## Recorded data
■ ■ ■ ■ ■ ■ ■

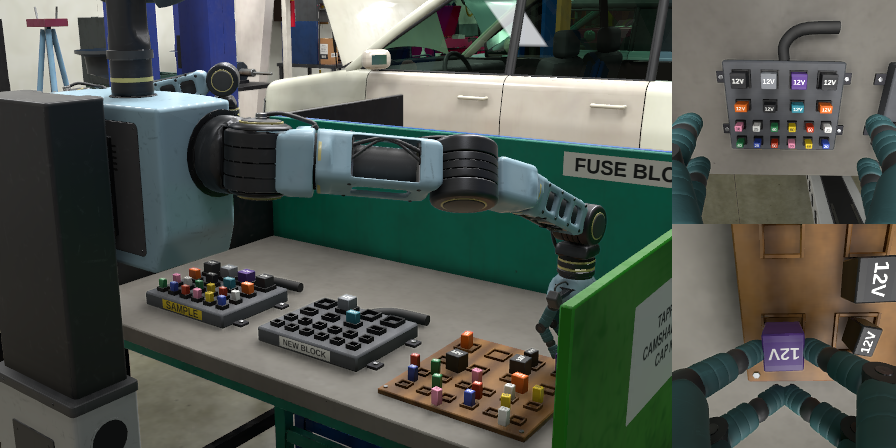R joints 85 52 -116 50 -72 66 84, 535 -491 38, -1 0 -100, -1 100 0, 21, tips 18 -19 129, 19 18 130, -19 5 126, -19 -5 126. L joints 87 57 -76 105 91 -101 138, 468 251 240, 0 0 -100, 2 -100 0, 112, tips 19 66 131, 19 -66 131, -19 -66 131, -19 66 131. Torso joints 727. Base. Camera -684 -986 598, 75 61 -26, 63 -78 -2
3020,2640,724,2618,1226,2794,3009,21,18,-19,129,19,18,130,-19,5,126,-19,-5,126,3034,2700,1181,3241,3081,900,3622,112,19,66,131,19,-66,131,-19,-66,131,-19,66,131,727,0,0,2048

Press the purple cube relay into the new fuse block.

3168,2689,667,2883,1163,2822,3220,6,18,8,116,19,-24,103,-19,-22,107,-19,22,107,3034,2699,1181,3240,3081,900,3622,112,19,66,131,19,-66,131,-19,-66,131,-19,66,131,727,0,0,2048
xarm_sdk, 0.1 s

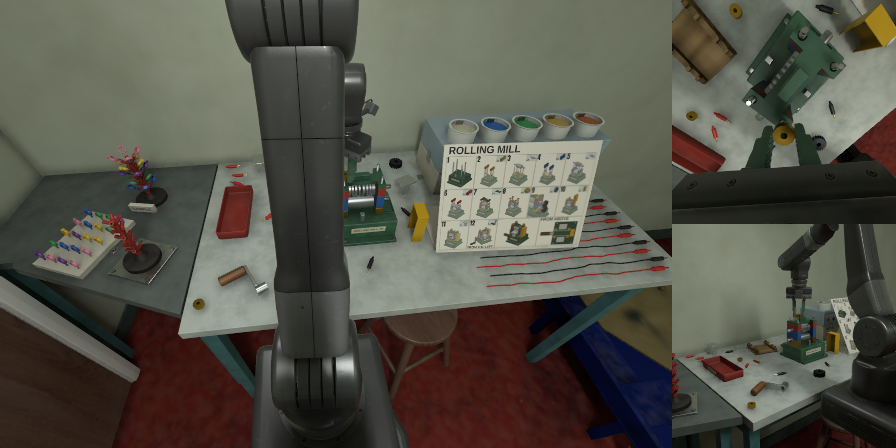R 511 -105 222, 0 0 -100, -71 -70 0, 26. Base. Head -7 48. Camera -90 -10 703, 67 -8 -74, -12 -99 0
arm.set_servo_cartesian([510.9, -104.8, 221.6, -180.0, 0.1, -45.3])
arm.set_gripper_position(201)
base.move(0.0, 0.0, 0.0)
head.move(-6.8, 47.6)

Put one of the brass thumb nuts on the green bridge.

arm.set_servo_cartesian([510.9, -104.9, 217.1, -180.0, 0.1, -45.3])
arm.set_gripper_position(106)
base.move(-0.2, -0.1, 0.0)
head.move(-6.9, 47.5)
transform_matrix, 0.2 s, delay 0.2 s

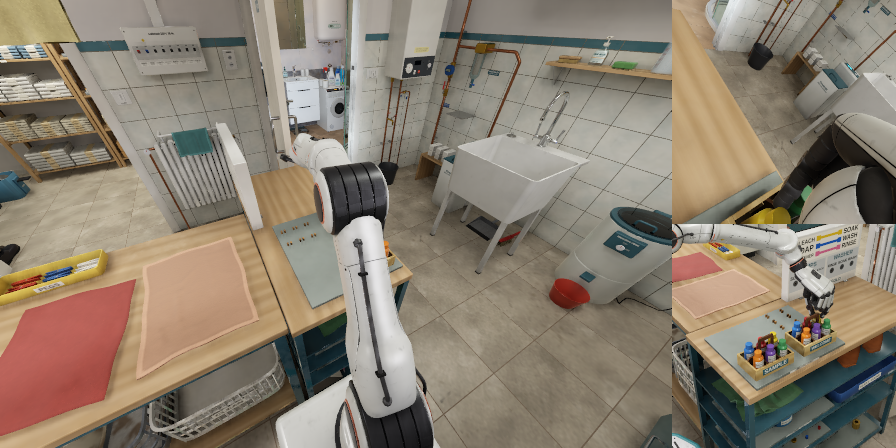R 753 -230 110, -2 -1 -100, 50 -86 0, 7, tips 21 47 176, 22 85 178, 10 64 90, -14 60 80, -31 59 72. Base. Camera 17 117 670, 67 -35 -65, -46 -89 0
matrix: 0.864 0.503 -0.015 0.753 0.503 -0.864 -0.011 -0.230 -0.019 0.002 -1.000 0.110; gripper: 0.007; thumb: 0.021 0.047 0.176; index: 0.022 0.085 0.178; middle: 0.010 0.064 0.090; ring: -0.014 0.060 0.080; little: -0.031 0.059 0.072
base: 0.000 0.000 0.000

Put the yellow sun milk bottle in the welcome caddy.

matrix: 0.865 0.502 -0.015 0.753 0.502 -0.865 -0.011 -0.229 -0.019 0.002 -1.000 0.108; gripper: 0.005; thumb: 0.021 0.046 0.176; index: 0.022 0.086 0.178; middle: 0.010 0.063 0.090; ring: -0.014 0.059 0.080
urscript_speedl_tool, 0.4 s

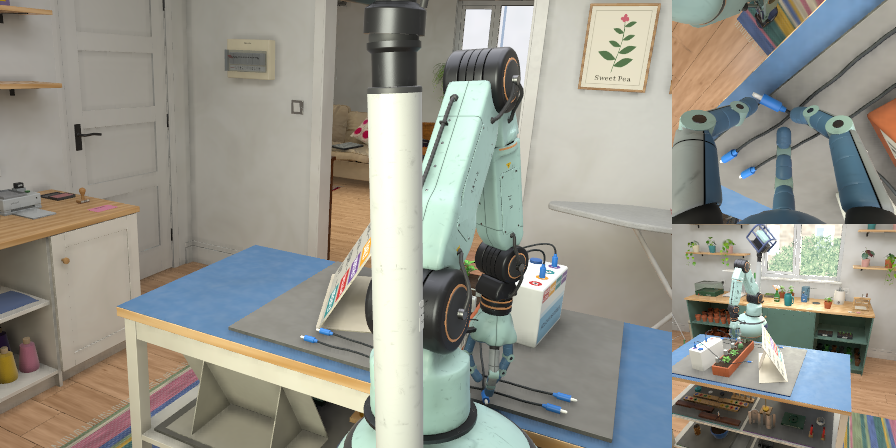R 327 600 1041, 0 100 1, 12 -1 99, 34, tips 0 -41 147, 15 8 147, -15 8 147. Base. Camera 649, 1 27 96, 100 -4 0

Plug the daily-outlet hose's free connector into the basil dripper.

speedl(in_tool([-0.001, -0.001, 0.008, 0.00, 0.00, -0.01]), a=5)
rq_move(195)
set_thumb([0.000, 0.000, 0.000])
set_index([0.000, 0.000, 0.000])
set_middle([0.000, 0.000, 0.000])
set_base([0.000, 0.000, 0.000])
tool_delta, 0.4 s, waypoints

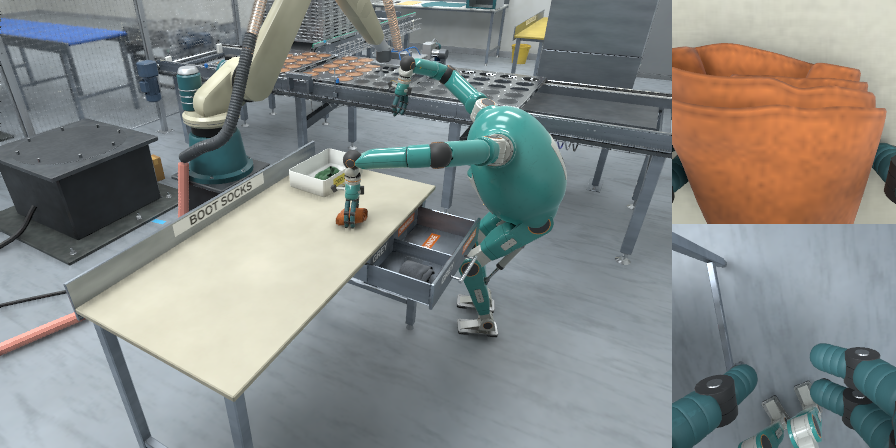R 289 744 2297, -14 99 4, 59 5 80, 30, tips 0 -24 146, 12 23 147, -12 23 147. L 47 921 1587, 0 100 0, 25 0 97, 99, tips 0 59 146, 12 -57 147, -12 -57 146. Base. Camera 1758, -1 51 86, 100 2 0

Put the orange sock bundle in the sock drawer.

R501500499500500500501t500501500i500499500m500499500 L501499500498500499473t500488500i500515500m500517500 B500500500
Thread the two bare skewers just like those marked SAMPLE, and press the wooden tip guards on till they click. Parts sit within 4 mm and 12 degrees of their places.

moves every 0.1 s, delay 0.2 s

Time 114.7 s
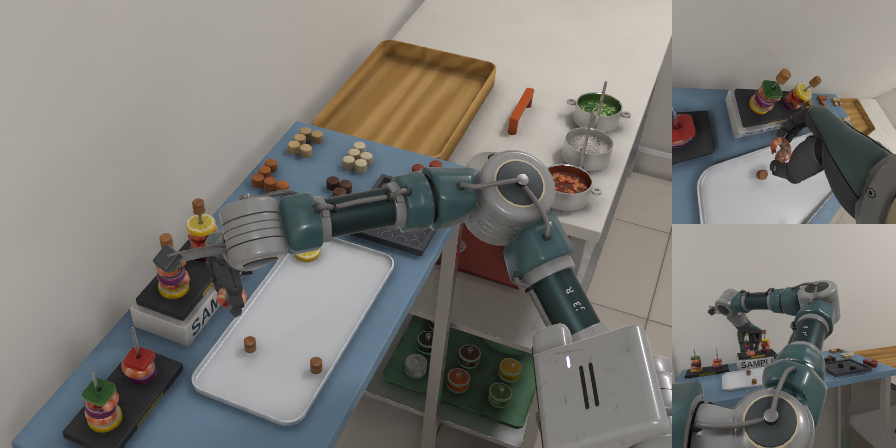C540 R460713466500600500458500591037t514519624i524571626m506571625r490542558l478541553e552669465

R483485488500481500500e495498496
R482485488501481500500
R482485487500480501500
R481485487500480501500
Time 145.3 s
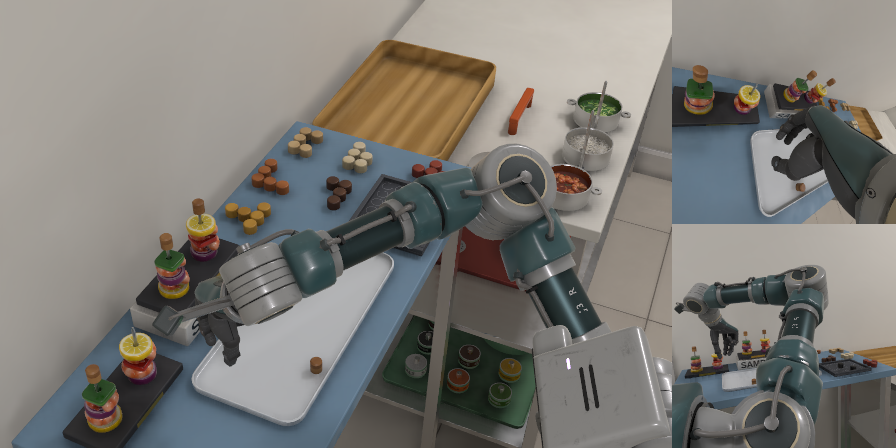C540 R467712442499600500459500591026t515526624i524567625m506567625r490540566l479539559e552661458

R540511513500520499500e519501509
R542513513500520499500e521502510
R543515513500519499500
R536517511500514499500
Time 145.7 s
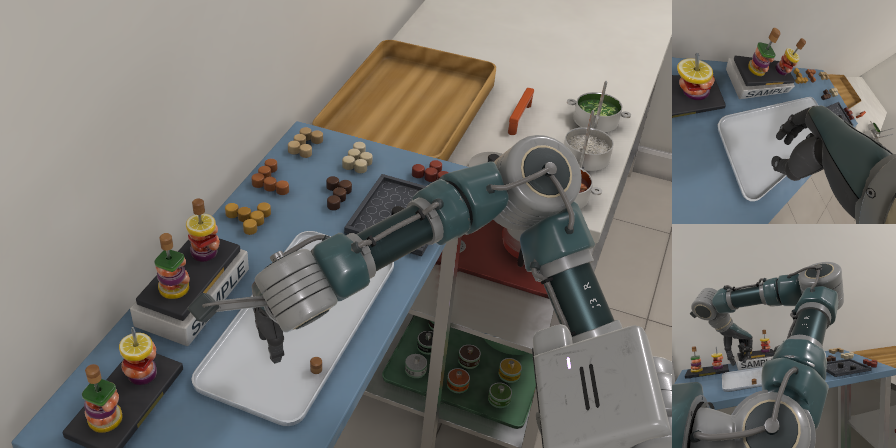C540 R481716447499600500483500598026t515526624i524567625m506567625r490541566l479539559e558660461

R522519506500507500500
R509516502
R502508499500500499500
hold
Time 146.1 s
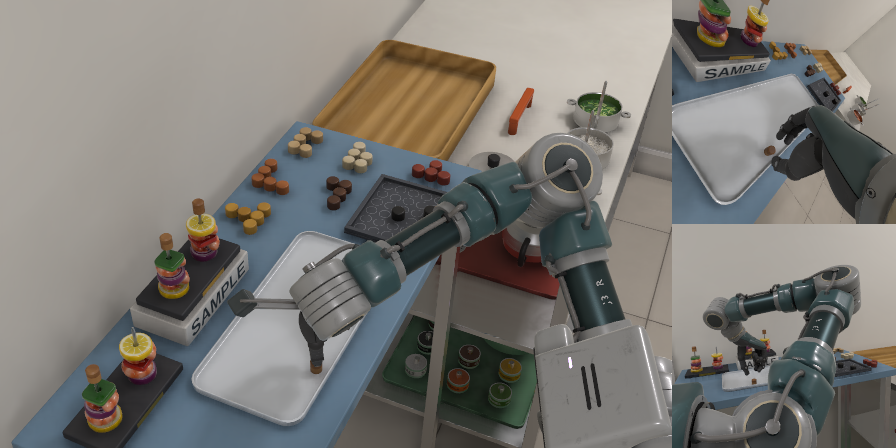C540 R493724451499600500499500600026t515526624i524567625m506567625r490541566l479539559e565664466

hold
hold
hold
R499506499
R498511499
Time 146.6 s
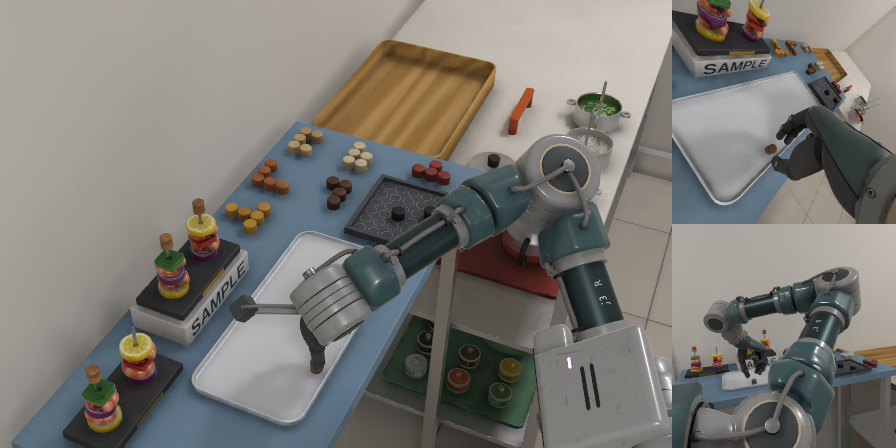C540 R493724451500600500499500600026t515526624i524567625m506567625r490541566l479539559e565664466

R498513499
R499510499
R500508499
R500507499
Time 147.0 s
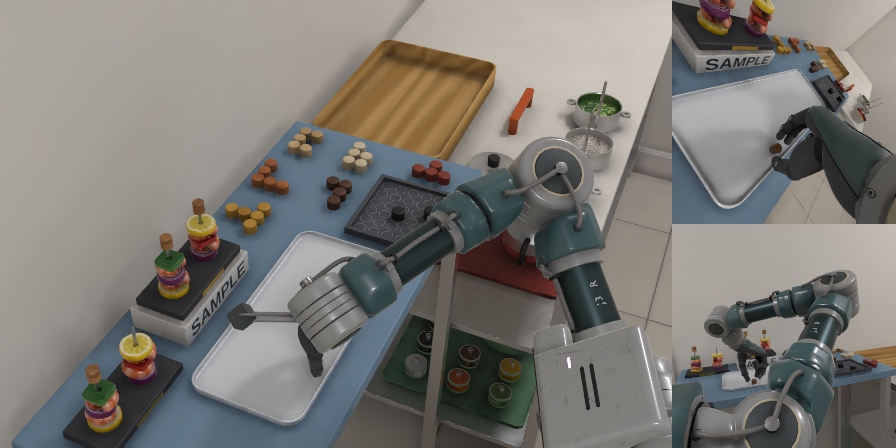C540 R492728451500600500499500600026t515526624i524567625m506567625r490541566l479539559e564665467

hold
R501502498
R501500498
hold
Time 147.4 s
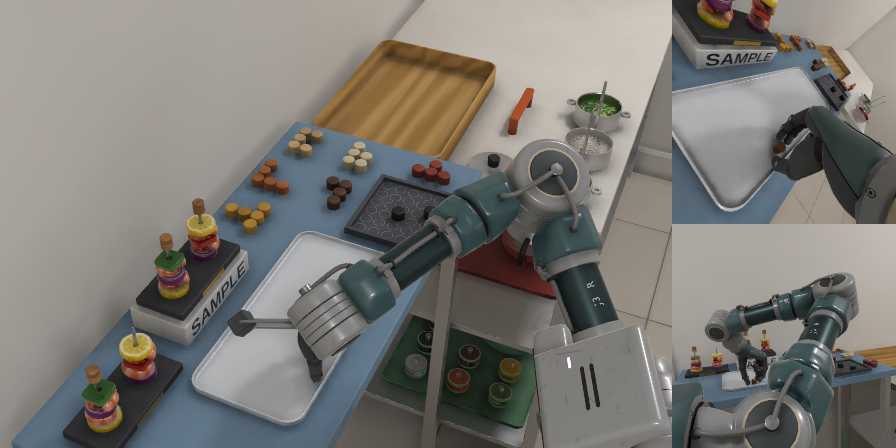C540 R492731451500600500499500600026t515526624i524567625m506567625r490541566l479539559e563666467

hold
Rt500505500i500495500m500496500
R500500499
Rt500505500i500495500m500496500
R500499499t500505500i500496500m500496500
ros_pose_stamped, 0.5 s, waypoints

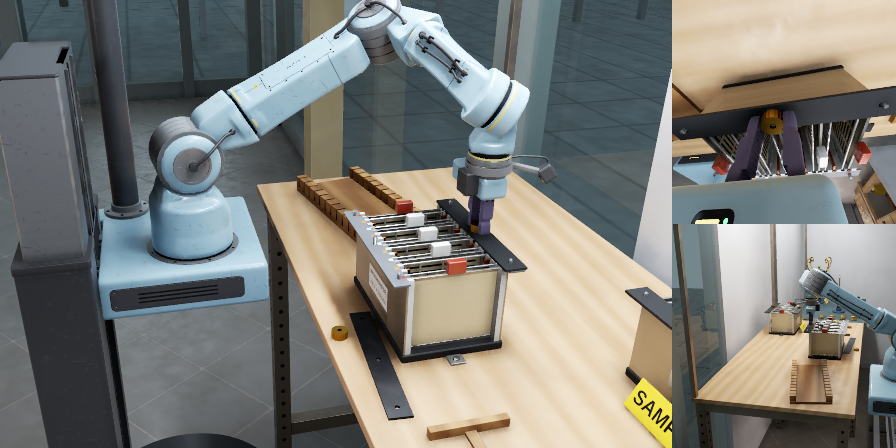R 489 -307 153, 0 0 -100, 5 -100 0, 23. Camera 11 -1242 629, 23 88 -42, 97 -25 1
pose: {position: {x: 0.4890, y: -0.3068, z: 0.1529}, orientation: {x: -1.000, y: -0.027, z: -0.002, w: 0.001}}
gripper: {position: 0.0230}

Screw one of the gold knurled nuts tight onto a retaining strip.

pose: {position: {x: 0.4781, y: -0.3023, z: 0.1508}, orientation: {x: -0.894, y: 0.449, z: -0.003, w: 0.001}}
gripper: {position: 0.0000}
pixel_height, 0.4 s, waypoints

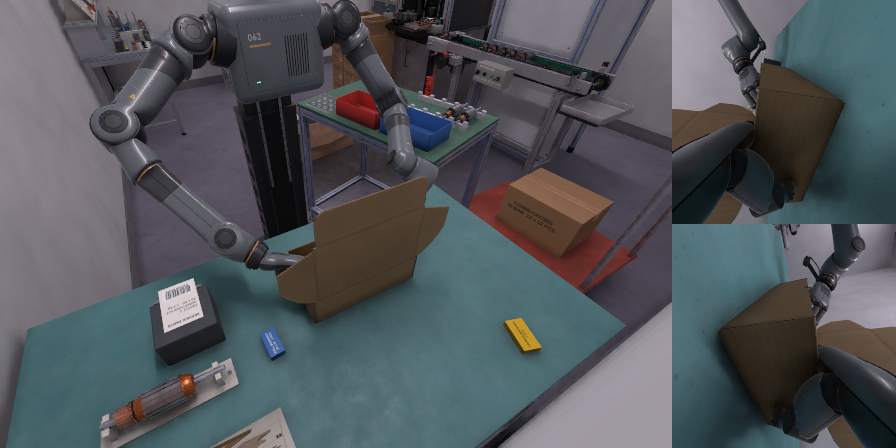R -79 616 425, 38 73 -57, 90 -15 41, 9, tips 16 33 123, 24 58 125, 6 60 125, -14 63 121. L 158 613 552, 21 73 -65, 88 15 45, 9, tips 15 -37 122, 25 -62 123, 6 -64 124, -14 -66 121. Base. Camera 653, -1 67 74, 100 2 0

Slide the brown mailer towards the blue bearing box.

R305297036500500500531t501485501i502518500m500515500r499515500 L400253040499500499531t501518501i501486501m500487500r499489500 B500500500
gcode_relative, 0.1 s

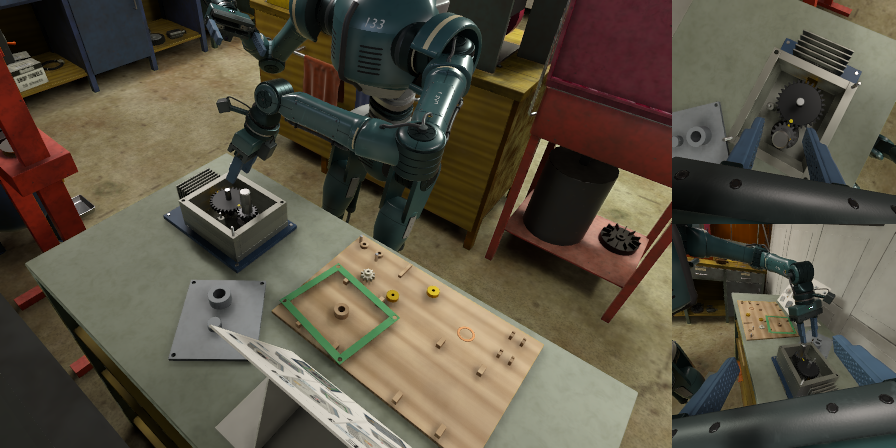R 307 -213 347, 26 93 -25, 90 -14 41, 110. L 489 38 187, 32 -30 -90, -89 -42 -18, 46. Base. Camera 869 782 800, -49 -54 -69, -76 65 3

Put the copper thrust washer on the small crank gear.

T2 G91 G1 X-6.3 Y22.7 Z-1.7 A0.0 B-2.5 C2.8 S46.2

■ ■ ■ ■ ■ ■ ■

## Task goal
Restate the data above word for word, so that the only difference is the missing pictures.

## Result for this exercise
R joints 85 52 -116 50 -72 66 84, 535 -491 38, -1 0 -100, -1 100 0, 21, tips 18 -19 129, 19 18 130, -19 5 126, -19 -5 126. L joints 87 57 -76 105 91 -101 138, 468 251 240, 0 0 -100, 2 -100 0, 112, tips 19 66 131, 19 -66 131, -19 -66 131, -19 66 131. Torso joints 727. Base. Camera -684 -986 598, 75 61 -26, 63 -78 -2
3020,2640,724,2618,1226,2794,3009,21,18,-19,129,19,18,130,-19,5,126,-19,-5,126,3034,2700,1181,3241,3081,900,3622,112,19,66,131,19,-66,131,-19,-66,131,-19,66,131,727,0,0,2048

Press the purple cube relay into the new fuse block.

3168,2689,667,2883,1163,2822,3220,6,18,8,116,19,-24,103,-19,-22,107,-19,22,107,3034,2699,1181,3240,3081,900,3622,112,19,66,131,19,-66,131,-19,-66,131,-19,66,131,727,0,0,2048
xarm_sdk, 0.1 s

R 511 -105 222, 0 0 -100, -71 -70 0, 26. Base. Head -7 48. Camera -90 -10 703, 67 -8 -74, -12 -99 0
arm.set_servo_cartesian([510.9, -104.8, 221.6, -180.0, 0.1, -45.3])
arm.set_gripper_position(201)
base.move(0.0, 0.0, 0.0)
head.move(-6.8, 47.6)

Put one of the brass thumb nuts on the green bridge.

arm.set_servo_cartesian([510.9, -104.9, 217.1, -180.0, 0.1, -45.3])
arm.set_gripper_position(106)
base.move(-0.2, -0.1, 0.0)
head.move(-6.9, 47.5)
transform_matrix, 0.2 s, delay 0.2 s

R 753 -230 110, -2 -1 -100, 50 -86 0, 7, tips 21 47 176, 22 85 178, 10 64 90, -14 60 80, -31 59 72. Base. Camera 17 117 670, 67 -35 -65, -46 -89 0
matrix: 0.864 0.503 -0.015 0.753 0.503 -0.864 -0.011 -0.230 -0.019 0.002 -1.000 0.110; gripper: 0.007; thumb: 0.021 0.047 0.176; index: 0.022 0.085 0.178; middle: 0.010 0.064 0.090; ring: -0.014 0.060 0.080; little: -0.031 0.059 0.072
base: 0.000 0.000 0.000

Put the yellow sun milk bottle in the welcome caddy.

matrix: 0.865 0.502 -0.015 0.753 0.502 -0.865 -0.011 -0.229 -0.019 0.002 -1.000 0.108; gripper: 0.005; thumb: 0.021 0.046 0.176; index: 0.022 0.086 0.178; middle: 0.010 0.063 0.090; ring: -0.014 0.059 0.080
urscript_speedl_tool, 0.4 s

R 327 600 1041, 0 100 1, 12 -1 99, 34, tips 0 -41 147, 15 8 147, -15 8 147. Base. Camera 649, 1 27 96, 100 -4 0

Plug the daily-outlet hose's free connector into the basil dripper.

speedl(in_tool([-0.001, -0.001, 0.008, 0.00, 0.00, -0.01]), a=5)
rq_move(195)
set_thumb([0.000, 0.000, 0.000])
set_index([0.000, 0.000, 0.000])
set_middle([0.000, 0.000, 0.000])
set_base([0.000, 0.000, 0.000])
tool_delta, 0.4 s, waypoints

R 289 744 2297, -14 99 4, 59 5 80, 30, tips 0 -24 146, 12 23 147, -12 23 147. L 47 921 1587, 0 100 0, 25 0 97, 99, tips 0 59 146, 12 -57 147, -12 -57 146. Base. Camera 1758, -1 51 86, 100 2 0

Put the orange sock bundle in the sock drawer.

R501500499500500500501t500501500i500499500m500499500 L501499500498500499473t500488500i500515500m500517500 B500500500
Thread the two bare skewers just like those marked SAMPLE, and press the wooden tip guards on till they click. Parts sit within 4 mm and 12 degrees of their places.

moves every 0.1 s, delay 0.2 s

Time 114.7 s
C540 R460713466500600500458500591037t514519624i524571626m506571625r490542558l478541553e552669465

R483485488500481500500e495498496
R482485488501481500500
R482485487500480501500
R481485487500480501500
Time 145.3 s
C540 R467712442499600500459500591026t515526624i524567625m506567625r490540566l479539559e552661458

R540511513500520499500e519501509
R542513513500520499500e521502510
R543515513500519499500
R536517511500514499500
Time 145.7 s
C540 R481716447499600500483500598026t515526624i524567625m506567625r490541566l479539559e558660461

R522519506500507500500
R509516502
R502508499500500499500
hold
Time 146.1 s
C540 R493724451499600500499500600026t515526624i524567625m506567625r490541566l479539559e565664466

hold
hold
hold
R499506499
R498511499
Time 146.6 s
C540 R493724451500600500499500600026t515526624i524567625m506567625r490541566l479539559e565664466

R498513499
R499510499
R500508499
R500507499
Time 147.0 s
C540 R492728451500600500499500600026t515526624i524567625m506567625r490541566l479539559e564665467

hold
R501502498
R501500498
hold
Time 147.4 s
C540 R492731451500600500499500600026t515526624i524567625m506567625r490541566l479539559e563666467

hold
Rt500505500i500495500m500496500
R500500499
Rt500505500i500495500m500496500
R500499499t500505500i500496500m500496500
ros_pose_stamped, 0.5 s, waypoints

R 489 -307 153, 0 0 -100, 5 -100 0, 23. Camera 11 -1242 629, 23 88 -42, 97 -25 1
pose: {position: {x: 0.4890, y: -0.3068, z: 0.1529}, orientation: {x: -1.000, y: -0.027, z: -0.002, w: 0.001}}
gripper: {position: 0.0230}

Screw one of the gold knurled nuts tight onto a retaining strip.

pose: {position: {x: 0.4781, y: -0.3023, z: 0.1508}, orientation: {x: -0.894, y: 0.449, z: -0.003, w: 0.001}}
gripper: {position: 0.0000}
pixel_height, 0.4 s, waypoints

R -79 616 425, 38 73 -57, 90 -15 41, 9, tips 16 33 123, 24 58 125, 6 60 125, -14 63 121. L 158 613 552, 21 73 -65, 88 15 45, 9, tips 15 -37 122, 25 -62 123, 6 -64 124, -14 -66 121. Base. Camera 653, -1 67 74, 100 2 0

Slide the brown mailer towards the blue bearing box.

R305297036500500500531t501485501i502518500m500515500r499515500 L400253040499500499531t501518501i501486501m500487500r499489500 B500500500
gcode_relative, 0.1 s

R 307 -213 347, 26 93 -25, 90 -14 41, 110. L 489 38 187, 32 -30 -90, -89 -42 -18, 46. Base. Camera 869 782 800, -49 -54 -69, -76 65 3

Put the copper thrust washer on the small crank gear.

T2 G91 G1 X-6.3 Y22.7 Z-1.7 A0.0 B-2.5 C2.8 S46.2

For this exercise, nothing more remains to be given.